RNA sequence (RNA-seq) profiling of SynVIII strain

Building synthetic yeast chromosomes with thousands of designer modifications empowers probing of genome flexibility on an unprecedented scale. Here, we describe the assembly and characterization of synthetic chromosome VIII (synVIII), which served as a platform for further genome manipulation of an essential functional element, the centromere. Recent findings suggest that centromeres may have distinct characteristics and thus relocating the centromere to various positions along a single chromosome (VIII) enables us to directly test the suitability of several ectopic destinations for centromere function and stability. We used a novel CRISPR/Cas9-mediated approach, Single-Step Intrachromosomal Centromere Transplantation (SSICT), to relocate the 118 bp point centromere sequence of CEN8. Successful transplantation of CEN8 invariably resulted in chromosome VIII aneuploidy regardless of ectopic centromere position in wild-type or synVIII strains and euploid structural variants hinted that including left-flanking pericentromeric sequences of CEN8 allowed ectopic function. Plasmid loss rate assays revealed that specific left-flanking sequences increased stability of a CEN8-containing circular minichromosome and reduced incidence of aneuploidy during SSICT. Together, these results show that the minimal point centromere of budding yeast is insufficient to confer chromosome stability when transplanted ectopically, and is rescued by left-flanking pericentromeric sequence. This is an important consideration for future genome engineering projects involving transplantation of functional elements. We perform RNA-sequencing to assess the gene expression changes in the synVIII strain ySLL185 against wild-type strain BY4741.

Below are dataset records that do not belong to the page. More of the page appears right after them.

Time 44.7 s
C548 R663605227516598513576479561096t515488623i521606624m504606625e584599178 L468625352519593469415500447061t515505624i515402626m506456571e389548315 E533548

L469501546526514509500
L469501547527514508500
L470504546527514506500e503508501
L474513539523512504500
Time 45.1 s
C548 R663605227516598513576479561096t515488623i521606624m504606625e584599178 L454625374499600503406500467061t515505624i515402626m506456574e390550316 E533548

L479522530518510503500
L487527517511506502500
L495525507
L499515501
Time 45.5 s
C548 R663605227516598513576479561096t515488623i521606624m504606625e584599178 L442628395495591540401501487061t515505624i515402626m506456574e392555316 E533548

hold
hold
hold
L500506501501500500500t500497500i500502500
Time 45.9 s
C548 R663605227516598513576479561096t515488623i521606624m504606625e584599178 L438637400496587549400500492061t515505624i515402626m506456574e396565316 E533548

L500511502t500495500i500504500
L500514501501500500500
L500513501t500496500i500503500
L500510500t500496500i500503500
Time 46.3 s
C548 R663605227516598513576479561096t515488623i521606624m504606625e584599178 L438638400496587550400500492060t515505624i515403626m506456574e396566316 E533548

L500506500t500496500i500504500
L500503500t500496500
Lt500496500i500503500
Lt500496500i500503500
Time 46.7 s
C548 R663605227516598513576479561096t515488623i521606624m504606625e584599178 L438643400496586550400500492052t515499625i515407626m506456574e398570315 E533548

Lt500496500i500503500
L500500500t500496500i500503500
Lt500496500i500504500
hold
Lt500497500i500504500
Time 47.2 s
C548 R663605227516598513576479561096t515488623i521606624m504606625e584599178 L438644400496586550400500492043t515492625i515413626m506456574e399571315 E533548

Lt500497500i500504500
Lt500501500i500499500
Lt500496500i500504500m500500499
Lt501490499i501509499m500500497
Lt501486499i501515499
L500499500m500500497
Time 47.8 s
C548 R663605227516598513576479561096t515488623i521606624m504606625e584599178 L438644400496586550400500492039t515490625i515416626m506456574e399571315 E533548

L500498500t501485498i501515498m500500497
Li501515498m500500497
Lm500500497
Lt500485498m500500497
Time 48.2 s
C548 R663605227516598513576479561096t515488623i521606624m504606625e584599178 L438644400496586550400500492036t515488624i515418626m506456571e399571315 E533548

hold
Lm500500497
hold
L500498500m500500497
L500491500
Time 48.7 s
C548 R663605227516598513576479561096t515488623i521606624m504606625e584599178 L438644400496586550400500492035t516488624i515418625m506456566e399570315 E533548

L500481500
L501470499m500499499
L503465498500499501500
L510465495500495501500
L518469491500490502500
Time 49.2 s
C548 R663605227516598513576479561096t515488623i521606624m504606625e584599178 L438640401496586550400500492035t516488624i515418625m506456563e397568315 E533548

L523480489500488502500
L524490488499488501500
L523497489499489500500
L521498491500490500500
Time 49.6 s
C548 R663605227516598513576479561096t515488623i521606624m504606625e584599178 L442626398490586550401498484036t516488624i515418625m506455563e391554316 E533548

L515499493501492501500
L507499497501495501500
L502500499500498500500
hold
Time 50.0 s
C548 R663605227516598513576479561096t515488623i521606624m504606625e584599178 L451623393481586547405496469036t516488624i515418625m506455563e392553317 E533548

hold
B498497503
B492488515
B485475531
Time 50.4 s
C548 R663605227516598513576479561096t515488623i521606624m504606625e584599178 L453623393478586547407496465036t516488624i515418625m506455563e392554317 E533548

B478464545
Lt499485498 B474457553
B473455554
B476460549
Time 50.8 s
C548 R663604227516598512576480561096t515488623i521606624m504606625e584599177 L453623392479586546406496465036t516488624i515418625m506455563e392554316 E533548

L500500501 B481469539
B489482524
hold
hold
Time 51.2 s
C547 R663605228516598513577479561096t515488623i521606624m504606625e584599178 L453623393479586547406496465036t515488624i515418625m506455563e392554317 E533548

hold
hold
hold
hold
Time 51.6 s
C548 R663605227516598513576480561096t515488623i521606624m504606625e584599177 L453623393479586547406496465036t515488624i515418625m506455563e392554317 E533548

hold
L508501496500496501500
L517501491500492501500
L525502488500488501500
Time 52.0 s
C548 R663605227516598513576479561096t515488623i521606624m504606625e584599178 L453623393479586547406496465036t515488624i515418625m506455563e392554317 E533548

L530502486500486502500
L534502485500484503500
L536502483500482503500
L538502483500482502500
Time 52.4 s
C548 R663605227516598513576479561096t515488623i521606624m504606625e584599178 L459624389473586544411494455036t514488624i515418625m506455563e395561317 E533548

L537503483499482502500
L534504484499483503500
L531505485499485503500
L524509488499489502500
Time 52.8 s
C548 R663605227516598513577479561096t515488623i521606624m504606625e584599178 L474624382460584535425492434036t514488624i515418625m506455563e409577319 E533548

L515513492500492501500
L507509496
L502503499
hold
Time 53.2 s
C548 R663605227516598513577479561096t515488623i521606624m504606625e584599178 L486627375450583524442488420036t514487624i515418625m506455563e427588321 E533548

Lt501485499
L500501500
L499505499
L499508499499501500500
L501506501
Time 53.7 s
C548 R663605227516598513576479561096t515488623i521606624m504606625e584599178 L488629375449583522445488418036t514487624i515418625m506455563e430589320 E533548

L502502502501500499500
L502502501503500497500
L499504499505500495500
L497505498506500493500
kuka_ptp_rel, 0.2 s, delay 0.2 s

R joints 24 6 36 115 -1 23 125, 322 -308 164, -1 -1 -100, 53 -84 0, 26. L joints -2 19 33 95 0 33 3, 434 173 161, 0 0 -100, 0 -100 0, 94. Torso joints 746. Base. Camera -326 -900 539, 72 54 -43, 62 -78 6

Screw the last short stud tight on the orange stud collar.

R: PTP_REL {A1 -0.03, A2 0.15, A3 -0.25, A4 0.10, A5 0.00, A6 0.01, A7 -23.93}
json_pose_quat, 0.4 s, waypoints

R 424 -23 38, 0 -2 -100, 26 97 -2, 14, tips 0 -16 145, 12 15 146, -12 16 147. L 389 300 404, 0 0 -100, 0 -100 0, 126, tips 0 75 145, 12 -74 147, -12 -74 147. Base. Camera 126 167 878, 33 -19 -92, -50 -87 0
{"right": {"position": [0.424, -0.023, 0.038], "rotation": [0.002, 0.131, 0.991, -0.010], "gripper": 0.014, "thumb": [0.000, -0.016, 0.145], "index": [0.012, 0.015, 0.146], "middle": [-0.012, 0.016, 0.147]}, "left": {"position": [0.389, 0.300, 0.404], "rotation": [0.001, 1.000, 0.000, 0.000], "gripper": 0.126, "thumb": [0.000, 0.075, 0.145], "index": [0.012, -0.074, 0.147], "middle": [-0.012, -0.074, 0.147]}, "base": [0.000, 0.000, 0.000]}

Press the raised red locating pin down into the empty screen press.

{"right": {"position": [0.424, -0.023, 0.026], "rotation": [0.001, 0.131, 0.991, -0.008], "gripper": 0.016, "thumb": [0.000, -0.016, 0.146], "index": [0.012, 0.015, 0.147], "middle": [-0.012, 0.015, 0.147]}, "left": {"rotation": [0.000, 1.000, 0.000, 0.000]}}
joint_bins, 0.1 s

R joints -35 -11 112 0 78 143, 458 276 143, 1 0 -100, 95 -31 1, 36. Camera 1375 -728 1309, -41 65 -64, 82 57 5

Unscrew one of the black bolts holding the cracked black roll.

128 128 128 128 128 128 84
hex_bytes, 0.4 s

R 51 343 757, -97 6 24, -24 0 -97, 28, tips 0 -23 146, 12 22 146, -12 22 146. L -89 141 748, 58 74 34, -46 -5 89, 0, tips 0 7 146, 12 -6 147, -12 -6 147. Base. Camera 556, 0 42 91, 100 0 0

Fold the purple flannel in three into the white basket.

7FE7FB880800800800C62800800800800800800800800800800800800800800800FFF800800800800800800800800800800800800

构建携带数千处定制化修饰的合成酵母染色体，能够以前所未有的尺度探究基因组的灵活性。本研究报道了合成VIII号染色体（synVIII）的组装与表征工作，该染色体可作为对核心功能元件——着丝粒（centromere）开展后续基因组操作的平台。已有研究表明，着丝粒具有独特的特性，因此将着丝粒在单条染色体（VIII号）上的不同位置间进行重定位，可让我们直接测试多个异位位点是否适用于维持着丝粒的功能与稳定性。本研究采用一种基于CRISPR/Cas9的新型方法——单步染色体内着丝粒移植术（Single-Step Intrachromosomal Centromere Transplantation，简称SSICT），对CEN8的118 bp点状着丝粒序列进行移植。无论在野生型还是synVIII菌株中，CEN8的成功移植均会导致VIII号染色体出现非整倍性；而整倍体结构变异提示，若纳入CEN8的左侧旁侧着丝粒序列，则可使异位着丝粒发挥功能。质粒丢失率检测结果显示，特定的左侧旁侧序列可提升携带CEN8的环状微型染色体的稳定性，并降低SSICT过程中非整倍体的发生率。综合以上结果可知，酿酒酵母的最小点状着丝粒在异位移植时不足以维持染色体稳定性，而左侧旁侧的着丝粒序列可挽救这一缺陷。这一发现为未来涉及功能元件移植的基因组工程研究提供了重要参考。本研究开展了RNA测序（RNA-sequencing），以评估synVIII菌株ySLL185相较于野生型菌株BY4741的基因表达变化。